I laughed. “You’re a most resourceful man, Mr. Corelli.”

“I have lived a long life because of my resourcefulness, in a very dangerous profession.” He frowned. “Not profession. That desecrates the very meaning of profession. In a very dangerous racket. A good word. Harsh. Flat. Unromantic. Racket.”

I nodded.

“I have watched you at some length with admiration.” Corelli smiled. “I knew instantly that you had killed The Mosquito. And I predicted that you would kill Parson as well. The death of Tina is a surprise to me. I do not think she committed suicide, as they are saying around the Prado Llano. But I think she must have lost control of that car after quite possibly finding that Parson was dead and figuring that I knew all about her and would kill her.”

I said, “In which case she decided to run away before you found out she was here.”

“Exactly.”

“She’s dead. That’s all there is to it.”

Corelli nodded. He tightened the cable bindings on his skis, fitted his boots to them, then slipped the clamps on. He stood and flexed his knees.

I began to put my own on.

“Care to do the slope with me?”

“Beautiful.”

He grinned. “Before that, Nick, I’d like you to take possession of this.”

I looked down. He was holding out an envelope. It had a bulge in it. I opened the envelope and saw a familiar-looking roll — microfilm.

“It’s just what you think it is. Names. Places. Dates. Everything. All the way from Turkey through Sicily and the Riviera and on to Mexico. You can’t miss a thing or a person if you follow the facts. I want that chain destroyed so it can never be put back together again. For Beatrice’s sake.”

Beatrice. His daughter. And wasn’t that Dante’s dream image of womanhood?

“Okay, Corelli,” I said.

He slapped me on the back. “Let’s go!”

He began a slow traverse against the fall line, and then cut across the slope and schussed down toward a curve in the rim. Then he turned back in a nicely executed christie, and went around a pile of rocks.

I tucked the microfilm into an inside pocket of my ski jacket and began my run behind him. The snow was packed just right. I could feel my skis biting into the powder with a good springy bounce.

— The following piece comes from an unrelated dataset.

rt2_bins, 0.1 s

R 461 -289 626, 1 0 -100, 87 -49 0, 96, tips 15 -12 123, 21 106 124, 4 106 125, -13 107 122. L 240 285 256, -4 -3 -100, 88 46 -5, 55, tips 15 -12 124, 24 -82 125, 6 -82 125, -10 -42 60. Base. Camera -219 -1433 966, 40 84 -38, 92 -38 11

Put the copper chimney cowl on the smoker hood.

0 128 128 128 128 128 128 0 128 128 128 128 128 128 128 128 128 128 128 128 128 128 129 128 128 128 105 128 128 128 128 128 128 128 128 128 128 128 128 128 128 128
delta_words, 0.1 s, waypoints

There was Corelli below me as I came around the curve of rocks. He executed a few turns, went into a wedeln, and then turned into a very wide traverse across a flat angle of the run.

I came down behind him, making a few turns and shaking the kinks out of my body. It was at the end of my run and just into the traverse that I saw the third skier on the alternate route.

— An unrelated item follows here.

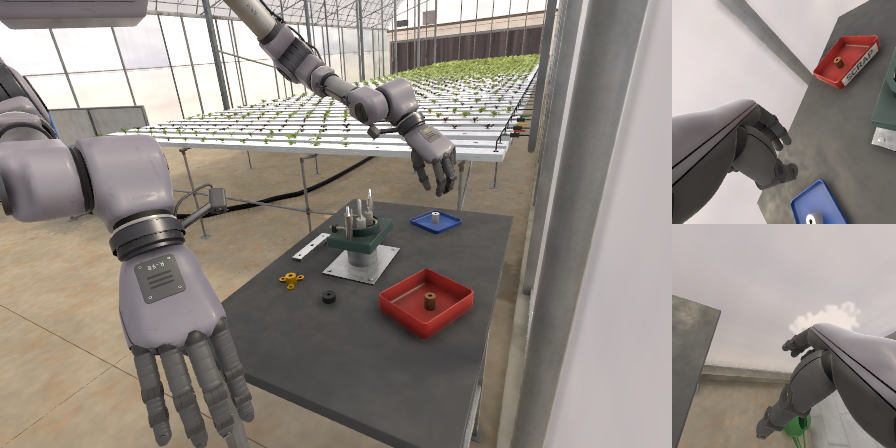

The slopes were such that the alternate runs kept rejoining at intervals, somewhat like two wires that had been twisted loosely together at certain points.

It was a young man in brown togs. He seemed to be a teenager; at least he had that wiry, slender build. Whatever his age, he was an excellent skier. His skis bit into the snow and he was expert in turning and in drifting down the run.